I have 19 snapshots of my user data subvol ranging back to 1 month ago and I observe no performance issues whatsoever.
It depends on what kind of corruption it is. If a file is corrupted, btrfs will just also simply return IO errors for that file but otherwise function normally.
If the metadata is corrupted, btrfs will (rightfully IMHO) fail loudly and refuse to mount or turn itself read-only.
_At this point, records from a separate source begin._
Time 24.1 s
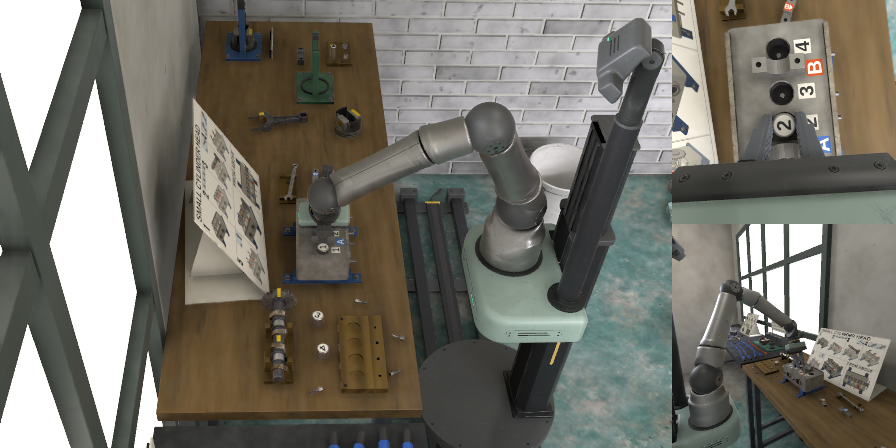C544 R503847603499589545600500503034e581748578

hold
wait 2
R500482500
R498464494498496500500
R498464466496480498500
If it was just some dnode or inode that was corrupted, I could see the case being made that it should be able to ignore that but metadata houses critical data structures such as the extent tree and it cannot function if that isn’t integer.
With ZFS, if all copies of a piece of metadata are corrupted, …I don’t actually know what would happen because I don’t think I’ve ever seen any sort of recovery path mentioned in the ZFS docs.
I assume you’re just screwed?
The changelog entry for this is worded very incomprehensibly and I am still not sure what this now points to, if I actually need to set a Kernel version manually, or if I can just remove this and the default Kernel (when no other Kernel is selected anywhere) is the latest LTS Kernel.
Like, wat? I thought default linuxPackages is the latest LTS Kernel (at least according to the Wiki), but it’s not possible and I should use a LTS Kernel? Wat?